并发分类按调用而非按工具 — 同一工具对某些输入安全，对其他不安全。
权限评估有副作用 — 跟踪拒绝、转换模式、更新状态。
大多数异步工作跳过"pending"状态 — 工作单元直接注册为"运行中"。
Fork子节点不能Fork — 递归防护保持单层不变量。
上下文构建器缓存但手动失效 — 添加失效机制否则会面临过时问题。
Hook信任全有或全无 — 一个不可信hook禁用整个扩展系统。
驱逐需要通知 — 终端工作单元仅在父节点通知后可被GC。
Skill列表预算紧张 — 前置独特触发语言，尾部会被截断。

完整指南：陷阱 — 15种失败模式及修复方法。

陷阱（Gotchas）

违反这些非明显原则会导致 bug：

记忆索引上限静默触发 — 条目过长超上限后不可见。保持钩子单行。
优先级顺序反直觉 — 本地胜过项目胜过用户胜过组织。测试完整栈。
提取时序产生竞争窗口 — 用户可在后台提取完成前开始下一轮。
可推导内容不应存入记忆 — 架构和代码模式已在仓库中。
并发分类按调用而非按工具 — 同一工具对某些输入安全，对其他不安全。
权限评估有副作用 — 跟踪拒绝、转换模式、更新状态。
大多数异步工作跳过"pending"状态 — 工作单元直接注册为"运行中"。
Fork 子节点不能 Fork — 递归防护保持单层不变量。
上下文构建器缓存但手动失效 — 添加失效或面对过时。
Hook 信任全有或全无 — 一个不可信 hook 禁用整个扩展系统。
驱逐需要通知 — 终端工作单元仅在父节点通知后可 GC。
Skill 列表预算紧张 — 前置独特触发语言，尾部被截断。

完整指南：陷阱 — 15 种失败模式及修复方法。

违反这些非明显原则会导致 bug：

记忆索引上限静默触发 — 条目过长超上限后不可见。保持钩子单行。
优先级顺序反直觉 — 本地胜过项目胜过用户胜过组织。测试完整栈。
提取时序产生竞争窗口 — 用户可在后台提取完成前开始下一轮。
可推导内容不应存入记忆 — 架构和代码模式已在仓库中。
并发分类按调用而非按工具 — 同一工具对某些输入安全，对其他不安全。
权限评估有副作用 — 跟踪拒绝、转换模式、更新状态。
大多数异步工作跳过"pending"状态 — 工作单元直接注册为"运行中"。
Fork 子节点不能 Fork — 递归防护保持单层不变量。
上下文构建器缓存但手动失效 — 添加失效或面对过时。
Hook 信任全有或全无 — 一个不可信 hook 禁用整个扩展系统。
驱逐需要通知 — 终端工作单元仅在父节点通知后可 GC。
Skill 列表预算紧张 — 前置独特触发语言，尾部被截断。

完整指南：陷阱 — 15 种失败模式及修复方法。

When to Use This Skill

何时使用此技能

Use this skill when:

User says "I need to set up AGENTS.md for my project"
User wants to improve their agent's reliability
User is experiencing agent failures, lost context, or broken work
User asks "how do I make my agent work better?"
User wants to benchmark harness effectiveness
User needs templates for harness files
User is following the Learn Harness Engineering course

在以下场景使用此技能：

用户表示“我需要为我的项目设置AGENTS.md”
用户希望提升代理的可靠性
用户遇到代理故障、上下文丢失或工作中断问题
用户询问“如何让我的代理工作得更好？”
用户希望对Harness有效性进行基准测试
用户需要Harness文件模板
用户正在学习Learn Harness Engineering课程

Communication Style

沟通风格

Explain harness concepts in practical terms (kitchen analogy works well)
Focus on measurable outcomes, not theoretical perfection
Start minimal, add structure as needed
Show before/after comparisons to build confidence
Acknowledge tradeoffs (more structure = more reliability but more upfront work)

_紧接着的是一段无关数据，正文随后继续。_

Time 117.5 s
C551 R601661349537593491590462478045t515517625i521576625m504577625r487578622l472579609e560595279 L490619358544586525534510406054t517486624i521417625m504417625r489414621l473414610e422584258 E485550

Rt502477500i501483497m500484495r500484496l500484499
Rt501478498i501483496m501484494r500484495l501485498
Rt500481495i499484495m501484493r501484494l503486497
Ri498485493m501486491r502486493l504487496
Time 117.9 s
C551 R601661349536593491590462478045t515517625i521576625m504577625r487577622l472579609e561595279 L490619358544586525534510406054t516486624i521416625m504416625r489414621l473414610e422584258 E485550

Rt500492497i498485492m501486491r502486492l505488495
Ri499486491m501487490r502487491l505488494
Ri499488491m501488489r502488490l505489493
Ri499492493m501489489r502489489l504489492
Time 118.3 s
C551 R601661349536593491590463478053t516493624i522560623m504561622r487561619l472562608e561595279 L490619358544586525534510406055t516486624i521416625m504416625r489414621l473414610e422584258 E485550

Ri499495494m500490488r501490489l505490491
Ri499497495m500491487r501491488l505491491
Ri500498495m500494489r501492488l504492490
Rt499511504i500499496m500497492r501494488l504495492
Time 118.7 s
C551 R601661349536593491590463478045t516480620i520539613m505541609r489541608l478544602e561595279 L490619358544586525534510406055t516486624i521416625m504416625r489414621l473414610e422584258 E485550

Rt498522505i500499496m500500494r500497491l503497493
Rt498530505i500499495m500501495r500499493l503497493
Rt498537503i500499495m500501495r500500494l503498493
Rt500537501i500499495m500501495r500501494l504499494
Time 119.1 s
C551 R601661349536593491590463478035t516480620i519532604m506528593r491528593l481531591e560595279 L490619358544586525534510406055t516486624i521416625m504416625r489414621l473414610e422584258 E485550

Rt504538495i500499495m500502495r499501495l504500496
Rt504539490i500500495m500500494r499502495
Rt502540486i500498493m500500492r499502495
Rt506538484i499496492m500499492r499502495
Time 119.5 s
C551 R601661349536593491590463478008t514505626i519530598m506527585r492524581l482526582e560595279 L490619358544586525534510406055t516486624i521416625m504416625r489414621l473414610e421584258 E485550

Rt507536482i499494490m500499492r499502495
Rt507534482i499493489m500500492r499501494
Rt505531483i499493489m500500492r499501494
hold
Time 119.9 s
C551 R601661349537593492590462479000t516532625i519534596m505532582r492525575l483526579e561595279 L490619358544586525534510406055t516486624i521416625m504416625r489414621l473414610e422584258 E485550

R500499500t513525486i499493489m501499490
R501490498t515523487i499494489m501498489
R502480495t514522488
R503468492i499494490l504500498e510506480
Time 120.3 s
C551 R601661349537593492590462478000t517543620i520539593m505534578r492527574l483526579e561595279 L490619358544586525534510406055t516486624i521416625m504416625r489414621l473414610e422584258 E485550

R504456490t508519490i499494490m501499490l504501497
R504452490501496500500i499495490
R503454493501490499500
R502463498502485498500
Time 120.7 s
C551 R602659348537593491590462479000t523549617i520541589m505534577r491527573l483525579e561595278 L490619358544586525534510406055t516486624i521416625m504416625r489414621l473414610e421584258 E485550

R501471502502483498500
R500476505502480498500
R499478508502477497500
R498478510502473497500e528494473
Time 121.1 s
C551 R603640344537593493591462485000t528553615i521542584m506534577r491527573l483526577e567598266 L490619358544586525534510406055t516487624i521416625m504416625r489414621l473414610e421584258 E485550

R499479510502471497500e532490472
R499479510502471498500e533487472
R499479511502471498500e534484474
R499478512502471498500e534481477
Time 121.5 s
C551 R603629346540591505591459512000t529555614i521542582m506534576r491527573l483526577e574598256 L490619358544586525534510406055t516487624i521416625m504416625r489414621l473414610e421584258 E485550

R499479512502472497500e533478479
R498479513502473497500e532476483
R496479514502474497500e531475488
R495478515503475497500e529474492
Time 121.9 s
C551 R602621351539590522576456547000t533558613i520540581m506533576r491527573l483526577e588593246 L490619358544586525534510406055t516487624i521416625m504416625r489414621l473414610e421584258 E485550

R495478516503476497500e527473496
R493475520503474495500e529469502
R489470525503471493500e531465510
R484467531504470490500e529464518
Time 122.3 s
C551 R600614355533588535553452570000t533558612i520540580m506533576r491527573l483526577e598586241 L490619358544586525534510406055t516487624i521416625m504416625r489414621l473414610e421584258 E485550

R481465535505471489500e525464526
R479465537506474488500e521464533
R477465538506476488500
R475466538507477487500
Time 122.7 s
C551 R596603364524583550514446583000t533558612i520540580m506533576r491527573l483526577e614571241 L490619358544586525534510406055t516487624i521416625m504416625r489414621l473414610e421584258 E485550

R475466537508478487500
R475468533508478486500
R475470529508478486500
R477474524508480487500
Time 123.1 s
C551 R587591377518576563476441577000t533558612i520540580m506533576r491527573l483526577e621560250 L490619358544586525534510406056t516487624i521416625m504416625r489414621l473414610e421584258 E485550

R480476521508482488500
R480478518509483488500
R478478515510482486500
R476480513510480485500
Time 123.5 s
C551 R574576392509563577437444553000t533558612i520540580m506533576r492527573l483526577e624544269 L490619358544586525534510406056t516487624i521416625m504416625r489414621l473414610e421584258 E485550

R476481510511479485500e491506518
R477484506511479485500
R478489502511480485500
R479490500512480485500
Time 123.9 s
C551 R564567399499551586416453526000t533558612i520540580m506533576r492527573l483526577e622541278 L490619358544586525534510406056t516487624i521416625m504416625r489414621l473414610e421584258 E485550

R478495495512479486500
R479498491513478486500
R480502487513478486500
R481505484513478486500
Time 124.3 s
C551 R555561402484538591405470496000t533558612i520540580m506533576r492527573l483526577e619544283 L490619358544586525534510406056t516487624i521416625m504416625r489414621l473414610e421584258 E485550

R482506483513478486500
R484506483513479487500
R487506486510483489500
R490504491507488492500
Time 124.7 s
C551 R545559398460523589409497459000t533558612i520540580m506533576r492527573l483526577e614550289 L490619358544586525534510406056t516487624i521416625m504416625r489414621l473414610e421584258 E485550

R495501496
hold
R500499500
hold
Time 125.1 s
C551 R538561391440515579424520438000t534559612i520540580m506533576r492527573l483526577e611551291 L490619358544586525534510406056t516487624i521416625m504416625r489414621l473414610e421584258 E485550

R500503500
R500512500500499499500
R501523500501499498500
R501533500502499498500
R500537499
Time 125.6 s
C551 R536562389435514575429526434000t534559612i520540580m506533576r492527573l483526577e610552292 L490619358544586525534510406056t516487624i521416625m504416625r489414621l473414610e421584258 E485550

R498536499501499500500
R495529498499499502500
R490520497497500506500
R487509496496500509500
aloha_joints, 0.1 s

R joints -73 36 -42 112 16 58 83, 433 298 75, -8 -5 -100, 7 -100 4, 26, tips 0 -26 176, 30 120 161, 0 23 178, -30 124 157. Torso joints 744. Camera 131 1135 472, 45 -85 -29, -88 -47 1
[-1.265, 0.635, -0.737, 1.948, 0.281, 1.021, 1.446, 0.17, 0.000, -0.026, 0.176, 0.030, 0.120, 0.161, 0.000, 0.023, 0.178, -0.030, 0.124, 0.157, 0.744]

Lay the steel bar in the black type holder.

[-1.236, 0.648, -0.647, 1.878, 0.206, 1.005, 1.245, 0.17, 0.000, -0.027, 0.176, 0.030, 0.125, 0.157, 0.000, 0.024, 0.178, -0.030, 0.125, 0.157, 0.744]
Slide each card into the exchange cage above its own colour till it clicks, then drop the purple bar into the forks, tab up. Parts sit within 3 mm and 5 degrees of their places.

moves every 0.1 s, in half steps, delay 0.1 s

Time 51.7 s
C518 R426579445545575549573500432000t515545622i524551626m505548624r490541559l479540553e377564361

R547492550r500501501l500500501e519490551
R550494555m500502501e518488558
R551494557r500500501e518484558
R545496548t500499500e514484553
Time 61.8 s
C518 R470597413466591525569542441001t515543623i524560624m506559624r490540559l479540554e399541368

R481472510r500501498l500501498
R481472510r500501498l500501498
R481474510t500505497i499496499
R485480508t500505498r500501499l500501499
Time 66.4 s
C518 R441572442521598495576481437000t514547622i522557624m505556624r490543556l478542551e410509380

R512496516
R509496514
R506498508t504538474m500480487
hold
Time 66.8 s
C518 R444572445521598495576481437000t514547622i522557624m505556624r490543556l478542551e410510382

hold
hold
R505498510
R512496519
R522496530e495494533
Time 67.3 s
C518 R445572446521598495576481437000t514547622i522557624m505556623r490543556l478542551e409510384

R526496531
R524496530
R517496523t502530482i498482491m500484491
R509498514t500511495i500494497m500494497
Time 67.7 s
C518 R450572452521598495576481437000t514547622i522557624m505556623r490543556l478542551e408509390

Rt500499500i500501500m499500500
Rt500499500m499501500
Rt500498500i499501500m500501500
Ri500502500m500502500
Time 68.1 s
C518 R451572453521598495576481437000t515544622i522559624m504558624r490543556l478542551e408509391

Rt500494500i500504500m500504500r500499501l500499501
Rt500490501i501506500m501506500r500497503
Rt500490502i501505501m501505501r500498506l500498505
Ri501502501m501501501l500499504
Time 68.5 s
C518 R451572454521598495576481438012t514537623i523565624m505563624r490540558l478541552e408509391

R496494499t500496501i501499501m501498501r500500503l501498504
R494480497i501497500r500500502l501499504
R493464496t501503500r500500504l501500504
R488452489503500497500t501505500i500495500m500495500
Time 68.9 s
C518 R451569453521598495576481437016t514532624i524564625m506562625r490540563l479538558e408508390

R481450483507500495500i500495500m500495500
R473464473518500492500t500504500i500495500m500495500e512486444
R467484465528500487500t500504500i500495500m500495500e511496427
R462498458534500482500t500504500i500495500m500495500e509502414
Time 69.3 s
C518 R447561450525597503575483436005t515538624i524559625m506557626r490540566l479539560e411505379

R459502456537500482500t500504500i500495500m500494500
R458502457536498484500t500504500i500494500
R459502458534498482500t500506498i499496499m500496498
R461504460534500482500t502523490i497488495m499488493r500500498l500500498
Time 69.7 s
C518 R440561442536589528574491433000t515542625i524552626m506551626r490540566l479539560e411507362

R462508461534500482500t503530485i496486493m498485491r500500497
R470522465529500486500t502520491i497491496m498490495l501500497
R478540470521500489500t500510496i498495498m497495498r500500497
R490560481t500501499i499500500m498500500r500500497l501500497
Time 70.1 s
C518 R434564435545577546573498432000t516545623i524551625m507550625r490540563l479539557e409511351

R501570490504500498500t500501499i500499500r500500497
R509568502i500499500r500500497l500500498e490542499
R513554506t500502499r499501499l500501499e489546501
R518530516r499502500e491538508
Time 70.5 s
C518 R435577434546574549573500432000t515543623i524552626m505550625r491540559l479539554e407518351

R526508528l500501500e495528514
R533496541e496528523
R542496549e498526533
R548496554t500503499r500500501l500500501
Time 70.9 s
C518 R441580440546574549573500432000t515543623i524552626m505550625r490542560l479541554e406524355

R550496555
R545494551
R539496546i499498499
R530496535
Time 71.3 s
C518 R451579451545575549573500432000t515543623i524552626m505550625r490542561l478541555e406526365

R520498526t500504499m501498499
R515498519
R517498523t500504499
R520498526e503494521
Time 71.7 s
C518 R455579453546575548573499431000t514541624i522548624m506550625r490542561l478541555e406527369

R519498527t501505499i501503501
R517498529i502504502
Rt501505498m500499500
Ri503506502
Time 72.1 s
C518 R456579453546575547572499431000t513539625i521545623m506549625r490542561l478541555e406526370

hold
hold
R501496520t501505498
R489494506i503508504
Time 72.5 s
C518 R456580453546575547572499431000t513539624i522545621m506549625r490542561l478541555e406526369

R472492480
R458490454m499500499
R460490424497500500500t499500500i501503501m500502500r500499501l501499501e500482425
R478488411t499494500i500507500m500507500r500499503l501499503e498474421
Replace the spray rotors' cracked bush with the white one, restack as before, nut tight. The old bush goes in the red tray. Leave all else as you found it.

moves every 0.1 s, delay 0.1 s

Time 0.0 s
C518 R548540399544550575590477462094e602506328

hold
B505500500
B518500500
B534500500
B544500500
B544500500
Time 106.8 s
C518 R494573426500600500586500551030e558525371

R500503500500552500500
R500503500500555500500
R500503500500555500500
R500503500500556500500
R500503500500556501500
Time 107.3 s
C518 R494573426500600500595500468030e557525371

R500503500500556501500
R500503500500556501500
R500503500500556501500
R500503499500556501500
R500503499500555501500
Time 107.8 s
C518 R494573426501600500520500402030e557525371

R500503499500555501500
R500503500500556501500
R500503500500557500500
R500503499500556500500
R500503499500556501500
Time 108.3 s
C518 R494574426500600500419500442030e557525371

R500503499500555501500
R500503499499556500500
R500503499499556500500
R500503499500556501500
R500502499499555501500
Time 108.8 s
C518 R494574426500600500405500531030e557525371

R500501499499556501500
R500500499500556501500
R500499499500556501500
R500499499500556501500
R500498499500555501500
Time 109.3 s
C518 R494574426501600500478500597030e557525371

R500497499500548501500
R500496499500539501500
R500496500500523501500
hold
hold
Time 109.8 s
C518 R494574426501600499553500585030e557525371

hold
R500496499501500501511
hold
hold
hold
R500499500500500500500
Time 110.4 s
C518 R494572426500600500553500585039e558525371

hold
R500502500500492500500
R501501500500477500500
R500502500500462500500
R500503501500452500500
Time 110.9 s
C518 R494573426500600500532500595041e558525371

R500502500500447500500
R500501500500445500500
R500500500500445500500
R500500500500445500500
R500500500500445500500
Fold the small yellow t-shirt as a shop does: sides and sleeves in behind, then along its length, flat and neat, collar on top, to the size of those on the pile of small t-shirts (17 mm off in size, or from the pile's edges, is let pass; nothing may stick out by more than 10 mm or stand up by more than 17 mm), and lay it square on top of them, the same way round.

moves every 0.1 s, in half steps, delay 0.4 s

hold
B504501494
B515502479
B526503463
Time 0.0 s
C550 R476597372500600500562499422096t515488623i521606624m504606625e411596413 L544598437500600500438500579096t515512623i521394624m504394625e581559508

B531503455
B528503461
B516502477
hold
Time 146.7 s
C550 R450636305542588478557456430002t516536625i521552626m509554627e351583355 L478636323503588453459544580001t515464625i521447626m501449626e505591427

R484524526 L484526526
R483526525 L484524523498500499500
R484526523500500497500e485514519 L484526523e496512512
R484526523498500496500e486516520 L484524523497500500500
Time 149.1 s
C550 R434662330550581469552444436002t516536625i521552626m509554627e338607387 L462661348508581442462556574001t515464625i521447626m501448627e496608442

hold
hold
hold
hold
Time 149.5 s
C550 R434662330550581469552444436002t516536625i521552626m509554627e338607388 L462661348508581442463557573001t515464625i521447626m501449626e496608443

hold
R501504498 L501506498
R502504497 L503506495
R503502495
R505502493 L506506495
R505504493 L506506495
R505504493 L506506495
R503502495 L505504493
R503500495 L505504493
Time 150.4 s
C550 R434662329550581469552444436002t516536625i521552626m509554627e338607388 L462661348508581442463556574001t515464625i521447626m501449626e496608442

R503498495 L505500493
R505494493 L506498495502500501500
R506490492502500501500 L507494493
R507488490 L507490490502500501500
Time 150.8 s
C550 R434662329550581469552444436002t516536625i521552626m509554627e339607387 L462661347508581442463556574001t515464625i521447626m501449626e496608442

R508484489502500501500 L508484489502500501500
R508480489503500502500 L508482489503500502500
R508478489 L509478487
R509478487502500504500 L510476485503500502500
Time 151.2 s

用实用术语解释Harness概念（厨房类比效果很好）
聚焦可衡量的结果，而非理论完美
从极简方案开始，按需添加结构
展示前后对比以建立信心
承认权衡（更多结构=更高可靠性，但前期投入更多）

Getting Started

入门指南

If the user is new to harness engineering:

如果用户是Harness工程新手：

Start with assessment: Run the five-tuple assessment on their current setup
Pick lowest-scoring subsystem: Focus improvement efforts there first
Create minimal viable harness: AGENTS.md + init.sh + feature_list.json
Test with real task: Measure before/after improvement

从评估开始：对他们当前的设置进行五元组评估
选择评分最低的子系统：优先聚焦该子系统的改进工作
创建最小可行Harness：AGENTS.md + init.sh + feature_list.json
用真实任务测试：衡量前后改进效果

If the user is experienced:

如果用户经验丰富：

Ask what specific problem: Don't assume — let them describe the pain point
Understand harness maturity: What exists already? What's working?
Design targeted improvements: Use reference patterns for guidance
Optionally run benchmarks: Quantify impact with before/after comparison

询问具体问题：不要假设，让他们描述痛点
了解Harness成熟度：已有哪些资源？哪些部分有效？
设计针对性改进：参考模式进行指导
可选运行基准测试：通过前后对比量化影响

When NOT to Use This Skill

何时不使用此技能

This skill is about the harness around an agent, not:

Prompt engineering or system prompt design
Model selection or fine-tuning
Generic software architecture (MVC, microservices)
Chat UIs or conversational interfaces
LLM API integration basics

If your question is about the model itself rather than the system around it, this skill does not apply.

此技能专注于代理周围的Harness系统，而非：

提示工程或系统提示设计
模型选择或微调
通用软件架构（MVC、微服务）
聊天UI或对话界面
LLM API集成基础

如果你的问题是关于模型本身而非其周围的系统，则此技能不适用。